BHI · VC Tooling/2025/In production

An investment memo writer for VC partners.

BHI partners spend the start of every deal cycle in the same loop: pull data from the CRM, dig through web research, skim a deck, and then draft a 12-section memo from scratch. I built the internal tool that compresses that loop — without letting the model invent things the partner didn't sign off on. It's used daily by the partner team on active deals.

Role: Sole engineer · stakeholder discovery → build → roll-out
Year: 2025
Status: In production

FastAPIReactGemini ProPydanticPostgresTavily

Problem

A first-pass memo took roughly two days of partner time. Most of that wasn't writing — it was locating, reconciling, and re-typing the same facts that already existed in three different systems. By the time the partner got to the memo itself, half the energy was spent on plumbing.

The obvious move — "point an LLM at the corpus and ask for a memo" — was the wrong one. It produces a confident draft that quietly contradicts the partner's judgment. In a setting where a single hallucinated number can sink a deal review, that's worse than no tool at all.

The architectural rule

That single rule is the thing that makes the tool trustworthy. The ingest pipeline does heavy lifting on the corpus — extracting, deduplicating, classifying, surfacing — but the output of that pipeline is a structured fact sheet, not free text. The partner edits the fact sheet. The generator only sees the version the partner signed off on.

The result is that the model can't contradict the partner's edits, because by the time it runs, the partner's edits are the only thing it can see.

Ingest pipeline

Four input types feed into the same normalised representation:

CRM records — company entity, deal history, prior interactions.
Internal knowledge base — partner notes, prior memos, sector research.
Live web search via Tavily — funding announcements, news, press, with provenance retained on every extracted fact.
Uploaded documents — pitch decks, founder emails, data rooms — parsed and chunked alongside everything else.

Extraction is done with Pydantic structured outputs. Every field on the fact sheet has a defined type and an optional source citation back to the chunk it was lifted from. If the model can't produce a valid value, it returns null rather than guessing — which surfaces the gap to the partner instead of papering over it.

Generation

Generation is a single call to Gemini Pro per memo, not a chain. The prompt assembles three things in a fixed order: (1) the verified fact sheet, (2) a narrative profile of the company written from the fact sheet, and (3) sector-level background research as supporting context. The corpus itself is deliberately absent.

Per-section regeneration is the main interaction pattern. The partner can highlight a section, give feedback in plain language ("tighten the moat argument", "this paragraph contradicts the team section"), and only that section is regenerated against the same fact sheet — so a tweak doesn't reshuffle the whole document.
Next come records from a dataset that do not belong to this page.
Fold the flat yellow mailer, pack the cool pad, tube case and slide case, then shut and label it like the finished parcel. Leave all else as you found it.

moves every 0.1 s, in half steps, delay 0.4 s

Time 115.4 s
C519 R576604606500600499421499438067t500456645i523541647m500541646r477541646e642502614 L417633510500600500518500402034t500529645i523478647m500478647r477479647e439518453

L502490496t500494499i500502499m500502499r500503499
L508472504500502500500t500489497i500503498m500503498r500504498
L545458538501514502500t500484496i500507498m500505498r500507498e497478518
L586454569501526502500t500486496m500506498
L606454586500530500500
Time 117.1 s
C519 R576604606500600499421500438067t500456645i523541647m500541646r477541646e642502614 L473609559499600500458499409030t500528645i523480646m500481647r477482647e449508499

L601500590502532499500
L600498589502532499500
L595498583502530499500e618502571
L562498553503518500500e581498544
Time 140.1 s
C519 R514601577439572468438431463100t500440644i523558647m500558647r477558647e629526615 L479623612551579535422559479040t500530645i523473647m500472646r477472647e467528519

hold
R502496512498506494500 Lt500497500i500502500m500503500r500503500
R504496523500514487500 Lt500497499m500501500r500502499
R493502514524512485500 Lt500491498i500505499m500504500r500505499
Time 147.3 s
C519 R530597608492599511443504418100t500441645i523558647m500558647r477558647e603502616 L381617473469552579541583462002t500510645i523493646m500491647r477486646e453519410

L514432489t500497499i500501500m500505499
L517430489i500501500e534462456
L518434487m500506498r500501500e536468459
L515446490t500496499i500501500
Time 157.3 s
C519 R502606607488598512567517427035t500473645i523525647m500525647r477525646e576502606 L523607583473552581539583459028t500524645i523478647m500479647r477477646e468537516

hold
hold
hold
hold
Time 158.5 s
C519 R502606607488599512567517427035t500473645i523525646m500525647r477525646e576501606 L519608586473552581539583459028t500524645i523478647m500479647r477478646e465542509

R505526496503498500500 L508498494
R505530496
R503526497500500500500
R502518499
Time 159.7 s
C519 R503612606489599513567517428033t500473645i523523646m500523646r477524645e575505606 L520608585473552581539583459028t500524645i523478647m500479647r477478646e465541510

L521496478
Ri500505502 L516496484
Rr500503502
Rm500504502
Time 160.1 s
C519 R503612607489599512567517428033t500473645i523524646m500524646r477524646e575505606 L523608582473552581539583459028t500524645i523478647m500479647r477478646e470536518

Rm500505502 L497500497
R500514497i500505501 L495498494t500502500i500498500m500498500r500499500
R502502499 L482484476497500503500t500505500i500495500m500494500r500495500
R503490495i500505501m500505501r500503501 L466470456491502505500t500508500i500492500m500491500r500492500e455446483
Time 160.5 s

Final output exports to Word with the firm's template applied, so the artefact that leaves the tool looks like the artefact the partners already know how to read.

The thing I'd ship next

Today the LLM picks which source each fact came from. That's a model decision where it could be a deterministic lookup. The v2 design: have the LLM output only the value and an exact quote — never a source name. Then a substring/fuzzy gate finds which chunk actually contains that quote. Source becomes derived, not chosen. Free hallucination check: no chunk contains the quote → fact is flagged unverified. Same number of LLM calls, ~30 lines of Python, eliminates the model's biggest discretionary decision in the pipeline.

Eval strategy

The single biggest gap today is the absence of a regression eval harness — the partner catches errors at runtime, but a prompt change that subtly breaks extraction could ship and nobody would know. Five layers I'd build, in order:

Citation accuracy— reference-free substring/fuzzy match against actual chunks. Cheapest, no labelling needed, immediate empirical answer to "how often does the LLM hallucinate citations?" (If you build the gate above, this eval becomes the gate itself.)
Fact extraction — golden facts per company, tracked as F1 over time per field_id. We already have the data — every partner-verified session in Postgres is a labelled example.
Memo structural rubric — deterministic, runs on every generated memo, hard-fails CI if a section is missing.
Memo faithfulness — LLM judge (different model family) checks every numerical claim against the verified facts.
Holistic preference vs golden human-written memos— pairwise judging is more reliable than absolute scoring. Doesn't run in CI; informs prompt iteration.

Outcome

First-pass memo prep (~2 days → ~2 hrs, partner self-report): ~24×
Memo sections, all generated in a single call: 12
Used by BHI partners on every deal cycle: Daily

The interesting result wasn't the speedup — it was that partners started using the tool for the boring parts (fact sheet assembly) even when they planned to write the memo themselves. The ingest pipeline turned out to be more valuable than the generator. It's now part of the standard deal-cycle workflow.